We again use the variance stabilizing transformation to prepare the data for ComBat (this makes count data resemble expression estimates obtained from microarrays, as ComBat was originally developed for microarrays):

# Guided / non-blind  variance stabilizing transformation
vst_guided <- varianceStabilizingTransformation(dds, blind = FALSE)

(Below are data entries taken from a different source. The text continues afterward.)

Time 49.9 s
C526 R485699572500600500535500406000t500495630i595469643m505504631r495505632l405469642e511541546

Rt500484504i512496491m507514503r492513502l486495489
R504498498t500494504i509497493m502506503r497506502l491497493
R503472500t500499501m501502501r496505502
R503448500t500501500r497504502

To run ComBat we need two additional pieces of information: i) A design matrix describing the biological or wanted effects and ii) the known but unwanted batch effect. We first specify the design matrix, and then run ComBat:

# Design matrix of wanted effects
bio_effects <- model.matrix(~ Class, data = colData(RSE))

# Run ComBat
assay(RSE, "ComBat") <- ComBat(dat = assay(vst_guided),
                                    batch = RSE$Batch,
                                    mod = bio_effects)
#> Found2batches
#> Adjusting for1covariate(s) or covariate level(s)
#> Standardizing Data across genes
#> Fitting L/S model and finding priors
#> Finding parametric adjustments
#> Adjusting the Data

We can redo the PCA-plot, to see the global effect of the batch effect correction:

# Overwrite assay 
assay(vst_guided) <- assay(RSE, "ComBat")

# Plot as before
plotPCA(vst_guided, "Class")
PCA-plot of batch corrected expression.

Figure 11: PCA-plot of batch corrected expression

Now Nano and Ctrl are separated along PC1 (compared to PC2 before correction). As PC1 captures the most variance, this indicates that the batch effect has been removed and that the experimental group is now the main contributor to variance of expression.

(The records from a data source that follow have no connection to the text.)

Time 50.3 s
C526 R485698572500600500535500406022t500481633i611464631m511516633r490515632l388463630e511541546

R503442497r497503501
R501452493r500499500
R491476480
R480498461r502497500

Then we extract the top 10 DE enhancer candidates using the following tidyverse code:

# Find top 10 DE enhancers
top10 <- res %>%
    filter(clusterType == "Enhancer", padj < 0.05) %>%
    group_by(log2FoldChange >= 0) %>%
    top_n(n = 5, wt = abs(log2FoldChange)) %>%

# Extract expression values in tidy format
tidyEnhancers <- assay(RSE, "ComBat")[top10, ] %>%
    t() %>%
    as_tibble(rownames = "Sample") %>%
    mutate(Class = RSE$Class) %>%
    gather(key = "Enhancer", 
           value = "Expression", 
           -Sample, -Class, 
           factor_key = TRUE)

Finally, we can plot the batch-corrected expression of each top enhancer candidate:

ggplot(tidyEnhancers, aes(x = Class, 
                          y = Expression, 
                          fill = Class)) +
    geom_dotplot(stackdir = "center", 
                 binaxis = "y", 
                 dotsize = 3) +
    facet_wrap(~ Enhancer, 
               ncol = 2, 
               scales = "free_y")
#> `stat_bindot()` using `bins = 30`. Pick better value with `binwidth`.